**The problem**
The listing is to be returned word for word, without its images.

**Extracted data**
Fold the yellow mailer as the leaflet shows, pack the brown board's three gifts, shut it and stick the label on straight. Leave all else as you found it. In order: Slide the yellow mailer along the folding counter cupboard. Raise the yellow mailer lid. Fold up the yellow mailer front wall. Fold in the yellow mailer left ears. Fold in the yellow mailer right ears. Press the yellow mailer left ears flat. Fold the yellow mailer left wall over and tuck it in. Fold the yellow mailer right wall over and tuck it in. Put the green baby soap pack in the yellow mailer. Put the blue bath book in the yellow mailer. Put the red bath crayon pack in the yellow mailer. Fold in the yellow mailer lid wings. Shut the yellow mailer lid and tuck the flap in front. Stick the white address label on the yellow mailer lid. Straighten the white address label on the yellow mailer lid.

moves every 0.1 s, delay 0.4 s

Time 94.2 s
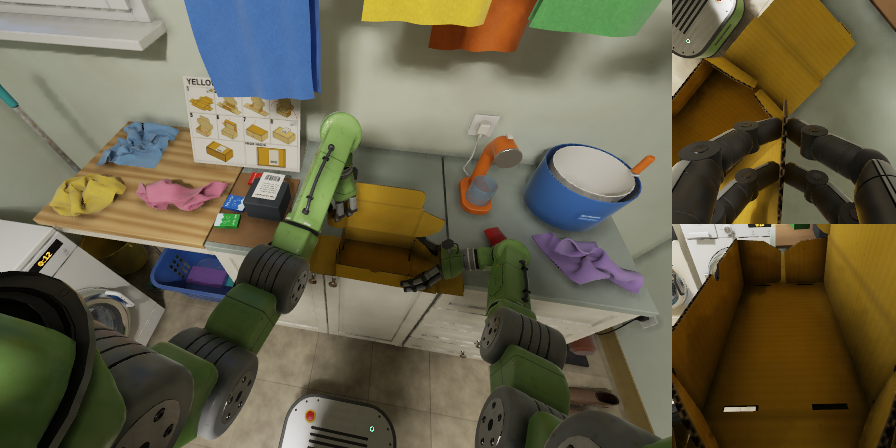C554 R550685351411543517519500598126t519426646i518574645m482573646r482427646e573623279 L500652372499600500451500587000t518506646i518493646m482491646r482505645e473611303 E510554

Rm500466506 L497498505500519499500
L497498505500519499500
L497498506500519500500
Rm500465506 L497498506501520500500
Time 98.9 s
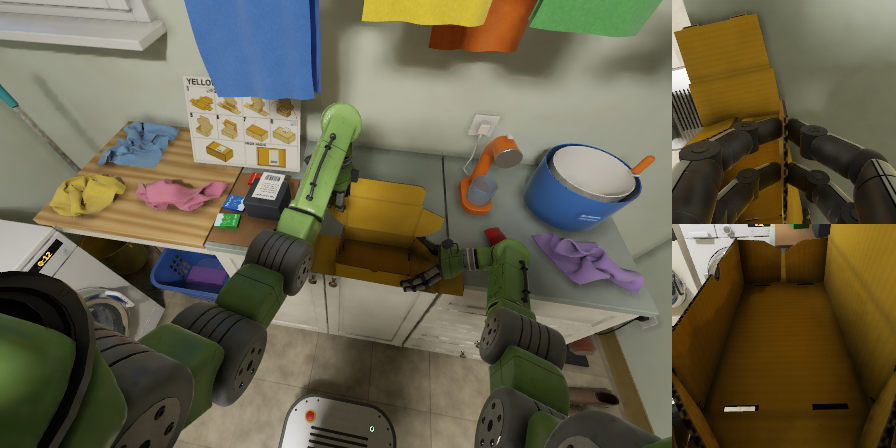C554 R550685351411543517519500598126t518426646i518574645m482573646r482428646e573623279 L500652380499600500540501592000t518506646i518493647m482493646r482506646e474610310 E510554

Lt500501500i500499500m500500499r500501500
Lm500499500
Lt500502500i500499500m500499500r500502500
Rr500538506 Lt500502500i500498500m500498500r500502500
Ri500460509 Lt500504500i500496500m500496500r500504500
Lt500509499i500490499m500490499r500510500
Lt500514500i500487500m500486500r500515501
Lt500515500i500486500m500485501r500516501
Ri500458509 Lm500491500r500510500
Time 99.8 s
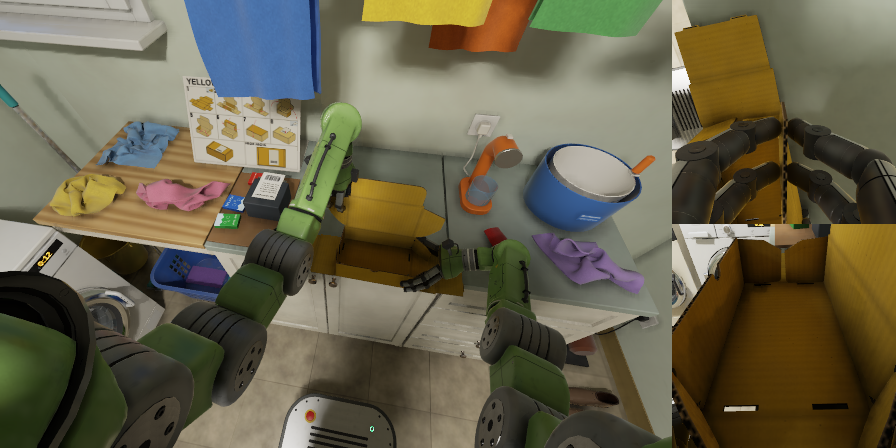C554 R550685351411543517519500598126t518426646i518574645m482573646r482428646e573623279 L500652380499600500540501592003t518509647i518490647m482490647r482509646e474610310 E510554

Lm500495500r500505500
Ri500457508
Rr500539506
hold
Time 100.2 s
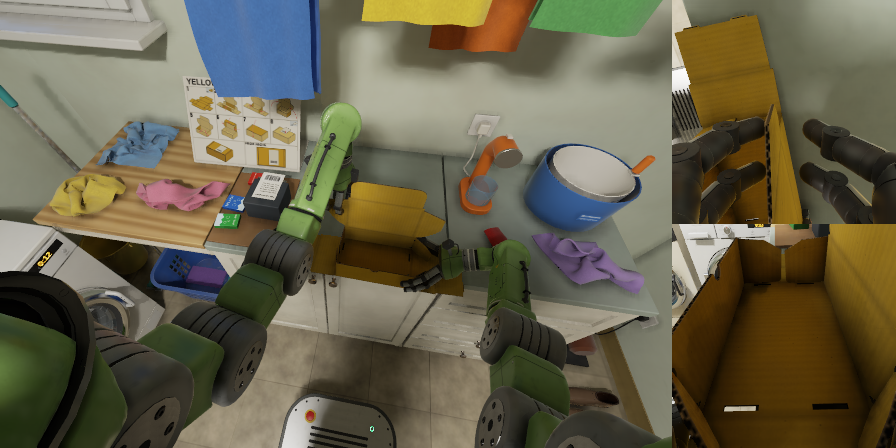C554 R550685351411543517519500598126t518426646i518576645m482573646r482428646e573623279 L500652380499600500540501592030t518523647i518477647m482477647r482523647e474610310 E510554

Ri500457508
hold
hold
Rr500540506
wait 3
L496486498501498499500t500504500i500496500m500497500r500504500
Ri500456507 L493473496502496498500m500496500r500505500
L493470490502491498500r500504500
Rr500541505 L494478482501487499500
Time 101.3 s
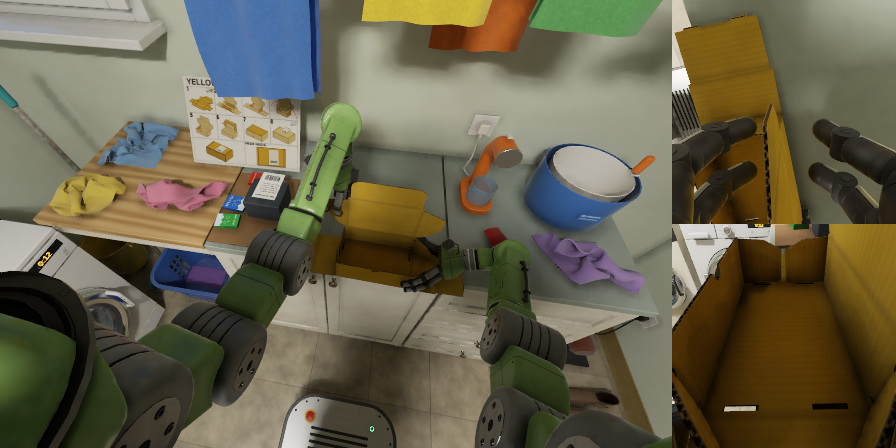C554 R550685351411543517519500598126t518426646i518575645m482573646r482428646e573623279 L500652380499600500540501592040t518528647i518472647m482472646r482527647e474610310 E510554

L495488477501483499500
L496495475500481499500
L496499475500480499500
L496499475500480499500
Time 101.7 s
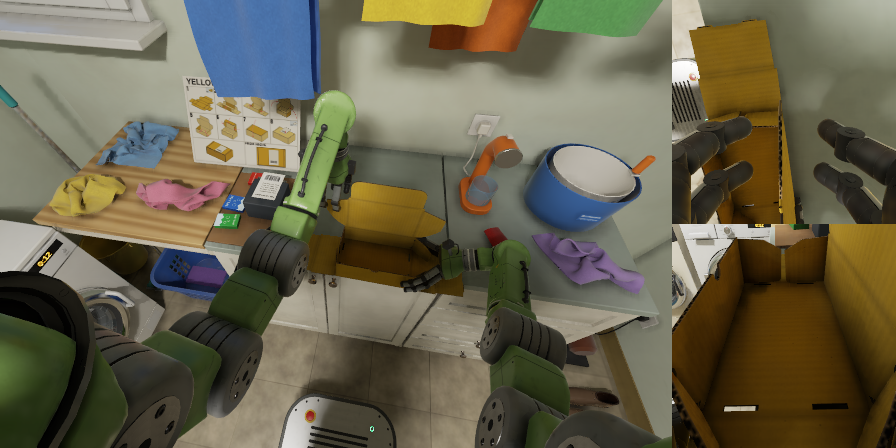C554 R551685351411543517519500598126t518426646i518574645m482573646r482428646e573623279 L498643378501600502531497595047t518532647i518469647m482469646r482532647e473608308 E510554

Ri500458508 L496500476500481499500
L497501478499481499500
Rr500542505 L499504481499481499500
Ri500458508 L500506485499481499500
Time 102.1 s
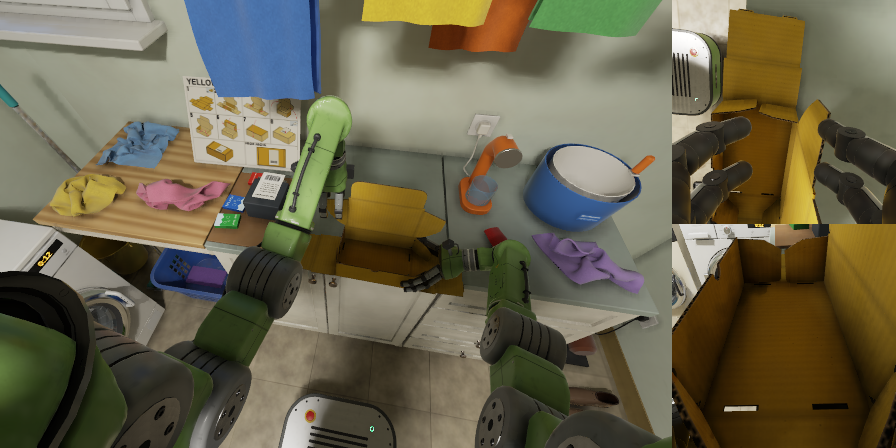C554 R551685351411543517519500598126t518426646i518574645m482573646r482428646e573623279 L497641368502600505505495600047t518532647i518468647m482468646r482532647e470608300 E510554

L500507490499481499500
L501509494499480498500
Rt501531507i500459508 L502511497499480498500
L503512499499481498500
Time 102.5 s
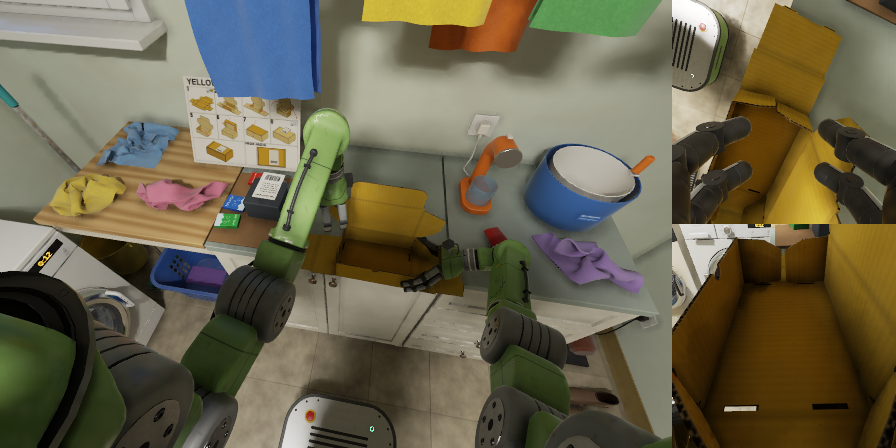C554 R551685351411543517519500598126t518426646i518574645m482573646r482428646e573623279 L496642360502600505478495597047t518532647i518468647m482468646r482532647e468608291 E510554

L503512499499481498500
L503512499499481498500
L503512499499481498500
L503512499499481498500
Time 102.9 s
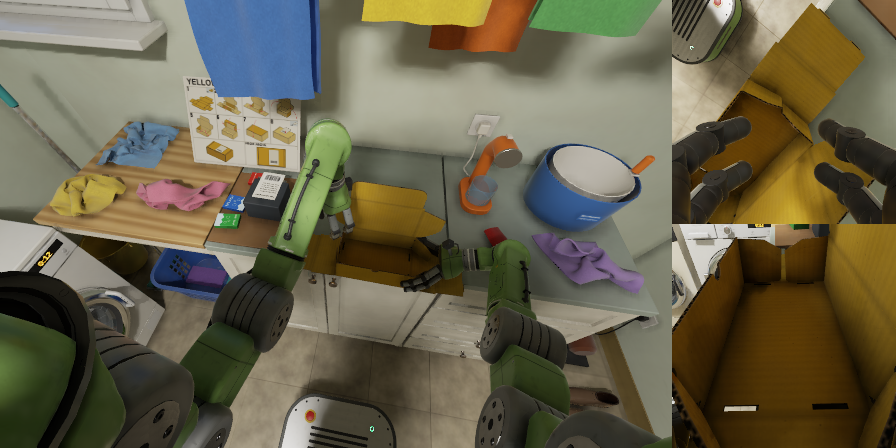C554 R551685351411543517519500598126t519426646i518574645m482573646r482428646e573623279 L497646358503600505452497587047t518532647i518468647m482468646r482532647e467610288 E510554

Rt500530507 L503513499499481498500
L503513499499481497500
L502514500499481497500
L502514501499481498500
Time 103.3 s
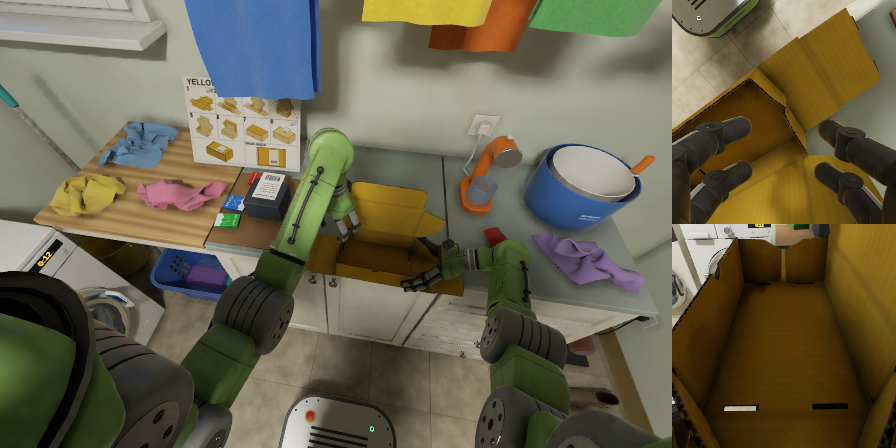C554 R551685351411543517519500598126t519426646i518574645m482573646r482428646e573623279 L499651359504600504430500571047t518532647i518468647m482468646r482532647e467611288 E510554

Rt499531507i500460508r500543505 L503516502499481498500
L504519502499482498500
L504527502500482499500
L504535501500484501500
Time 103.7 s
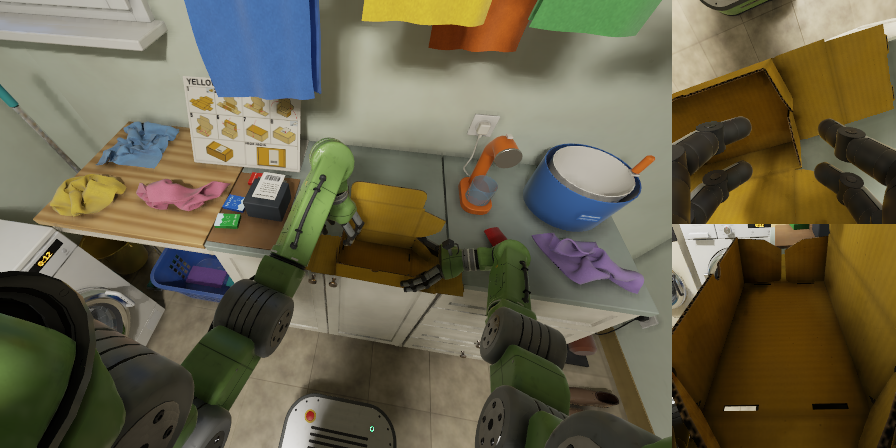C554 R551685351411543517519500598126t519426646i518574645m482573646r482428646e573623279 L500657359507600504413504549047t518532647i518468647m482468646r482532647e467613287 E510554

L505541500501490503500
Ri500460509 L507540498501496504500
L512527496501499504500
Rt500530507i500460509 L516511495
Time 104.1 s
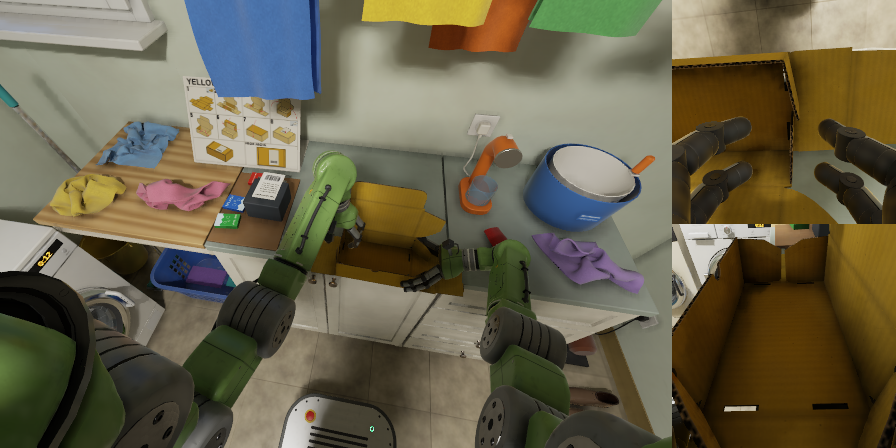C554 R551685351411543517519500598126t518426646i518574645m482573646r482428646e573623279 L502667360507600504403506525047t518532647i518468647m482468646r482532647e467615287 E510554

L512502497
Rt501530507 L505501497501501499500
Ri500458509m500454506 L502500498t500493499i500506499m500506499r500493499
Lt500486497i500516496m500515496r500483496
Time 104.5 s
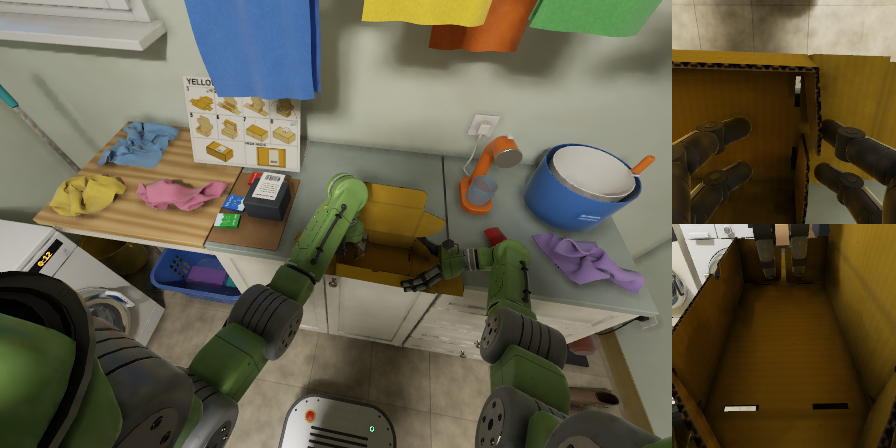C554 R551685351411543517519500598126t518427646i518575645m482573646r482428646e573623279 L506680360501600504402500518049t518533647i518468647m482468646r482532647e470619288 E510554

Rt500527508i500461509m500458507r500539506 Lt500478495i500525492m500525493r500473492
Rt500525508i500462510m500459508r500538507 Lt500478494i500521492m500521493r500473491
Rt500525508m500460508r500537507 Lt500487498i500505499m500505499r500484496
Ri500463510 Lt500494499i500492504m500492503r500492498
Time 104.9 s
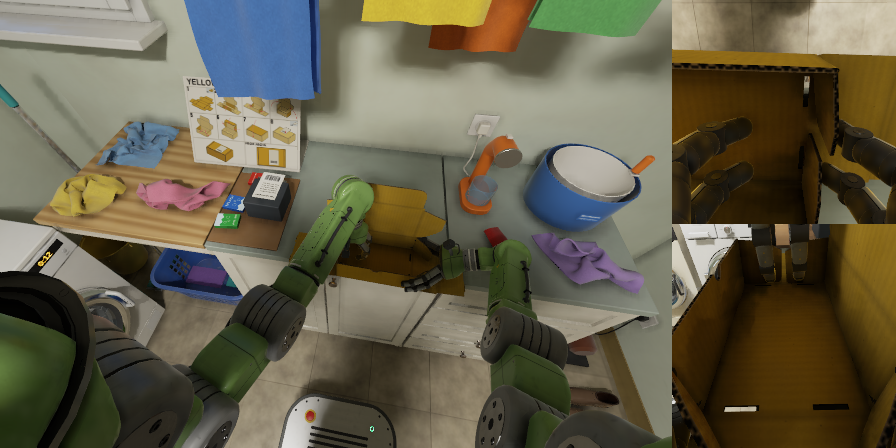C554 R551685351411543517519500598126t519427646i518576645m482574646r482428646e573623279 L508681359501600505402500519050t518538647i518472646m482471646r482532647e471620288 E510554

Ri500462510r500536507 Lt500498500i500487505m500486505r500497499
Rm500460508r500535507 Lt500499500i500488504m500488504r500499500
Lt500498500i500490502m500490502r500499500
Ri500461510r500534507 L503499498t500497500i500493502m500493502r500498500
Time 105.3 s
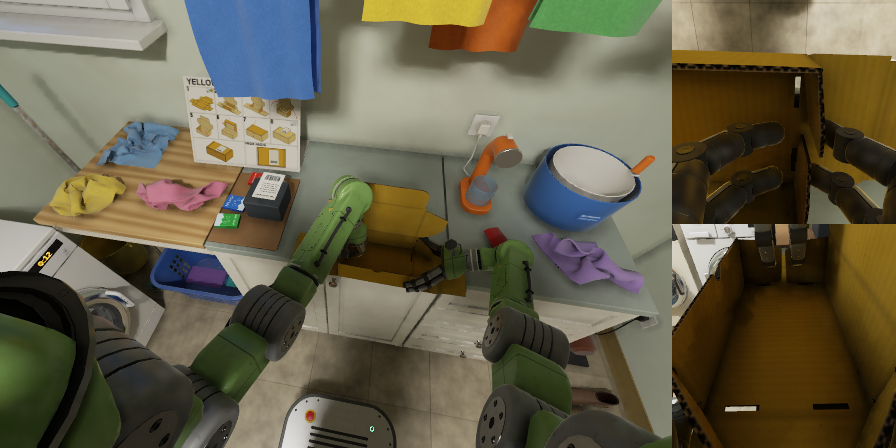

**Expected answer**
Fold the yellow mailer as the leaflet shows, pack the brown board's three gifts, shut it and stick the label on straight. Leave all else as you found it. In order: Slide the yellow mailer along the folding counter cupboard. Raise the yellow mailer lid. Fold up the yellow mailer front wall. Fold in the yellow mailer left ears. Fold in the yellow mailer right ears. Press the yellow mailer left ears flat. Fold the yellow mailer left wall over and tuck it in. Fold the yellow mailer right wall over and tuck it in. Put the green baby soap pack in the yellow mailer. Put the blue bath book in the yellow mailer. Put the red bath crayon pack in the yellow mailer. Fold in the yellow mailer lid wings. Shut the yellow mailer lid and tuck the flap in front. Stick the white address label on the yellow mailer lid. Straighten the white address label on the yellow mailer lid.

moves every 0.1 s, delay 0.4 s

Time 94.2 s
C554 R550685351411543517519500598126t519426646i518574645m482573646r482427646e573623279 L500652372499600500451500587000t518506646i518493646m482491646r482505645e473611303 E510554

Rm500466506 L497498505500519499500
L497498505500519499500
L497498506500519500500
Rm500465506 L497498506501520500500
Time 98.9 s
C554 R550685351411543517519500598126t518426646i518574645m482573646r482428646e573623279 L500652380499600500540501592000t518506646i518493647m482493646r482506646e474610310 E510554

Lt500501500i500499500m500500499r500501500
Lm500499500
Lt500502500i500499500m500499500r500502500
Rr500538506 Lt500502500i500498500m500498500r500502500
Ri500460509 Lt500504500i500496500m500496500r500504500
Lt500509499i500490499m500490499r500510500
Lt500514500i500487500m500486500r500515501
Lt500515500i500486500m500485501r500516501
Ri500458509 Lm500491500r500510500
Time 99.8 s
C554 R550685351411543517519500598126t518426646i518574645m482573646r482428646e573623279 L500652380499600500540501592003t518509647i518490647m482490647r482509646e474610310 E510554

Lm500495500r500505500
Ri500457508
Rr500539506
hold
Time 100.2 s
C554 R550685351411543517519500598126t518426646i518576645m482573646r482428646e573623279 L500652380499600500540501592030t518523647i518477647m482477647r482523647e474610310 E510554

Ri500457508
hold
hold
Rr500540506
wait 3
L496486498501498499500t500504500i500496500m500497500r500504500
Ri500456507 L493473496502496498500m500496500r500505500
L493470490502491498500r500504500
Rr500541505 L494478482501487499500
Time 101.3 s
C554 R550685351411543517519500598126t518426646i518575645m482573646r482428646e573623279 L500652380499600500540501592040t518528647i518472647m482472646r482527647e474610310 E510554

L495488477501483499500
L496495475500481499500
L496499475500480499500
L496499475500480499500
Time 101.7 s
C554 R551685351411543517519500598126t518426646i518574645m482573646r482428646e573623279 L498643378501600502531497595047t518532647i518469647m482469646r482532647e473608308 E510554

Ri500458508 L496500476500481499500
L497501478499481499500
Rr500542505 L499504481499481499500
Ri500458508 L500506485499481499500
Time 102.1 s
C554 R551685351411543517519500598126t518426646i518574645m482573646r482428646e573623279 L497641368502600505505495600047t518532647i518468647m482468646r482532647e470608300 E510554

L500507490499481499500
L501509494499480498500
Rt501531507i500459508 L502511497499480498500
L503512499499481498500
Time 102.5 s
C554 R551685351411543517519500598126t518426646i518574645m482573646r482428646e573623279 L496642360502600505478495597047t518532647i518468647m482468646r482532647e468608291 E510554

L503512499499481498500
L503512499499481498500
L503512499499481498500
L503512499499481498500
Time 102.9 s
C554 R551685351411543517519500598126t519426646i518574645m482573646r482428646e573623279 L497646358503600505452497587047t518532647i518468647m482468646r482532647e467610288 E510554

Rt500530507 L503513499499481498500
L503513499499481497500
L502514500499481497500
L502514501499481498500
Time 103.3 s
C554 R551685351411543517519500598126t519426646i518574645m482573646r482428646e573623279 L499651359504600504430500571047t518532647i518468647m482468646r482532647e467611288 E510554

Rt499531507i500460508r500543505 L503516502499481498500
L504519502499482498500
L504527502500482499500
L504535501500484501500
Time 103.7 s
C554 R551685351411543517519500598126t519426646i518574645m482573646r482428646e573623279 L500657359507600504413504549047t518532647i518468647m482468646r482532647e467613287 E510554

L505541500501490503500
Ri500460509 L507540498501496504500
L512527496501499504500
Rt500530507i500460509 L516511495
Time 104.1 s
C554 R551685351411543517519500598126t518426646i518574645m482573646r482428646e573623279 L502667360507600504403506525047t518532647i518468647m482468646r482532647e467615287 E510554

L512502497
Rt501530507 L505501497501501499500
Ri500458509m500454506 L502500498t500493499i500506499m500506499r500493499
Lt500486497i500516496m500515496r500483496
Time 104.5 s
C554 R551685351411543517519500598126t518427646i518575645m482573646r482428646e573623279 L506680360501600504402500518049t518533647i518468647m482468646r482532647e470619288 E510554

Rt500527508i500461509m500458507r500539506 Lt500478495i500525492m500525493r500473492
Rt500525508i500462510m500459508r500538507 Lt500478494i500521492m500521493r500473491
Rt500525508m500460508r500537507 Lt500487498i500505499m500505499r500484496
Ri500463510 Lt500494499i500492504m500492503r500492498
Time 104.9 s
C554 R551685351411543517519500598126t519427646i518576645m482574646r482428646e573623279 L508681359501600505402500519050t518538647i518472646m482471646r482532647e471620288 E510554

Ri500462510r500536507 Lt500498500i500487505m500486505r500497499
Rm500460508r500535507 Lt500499500i500488504m500488504r500499500
Lt500498500i500490502m500490502r500499500
Ri500461510r500534507 L503499498t500497500i500493502m500493502r500498500
Time 105.3 s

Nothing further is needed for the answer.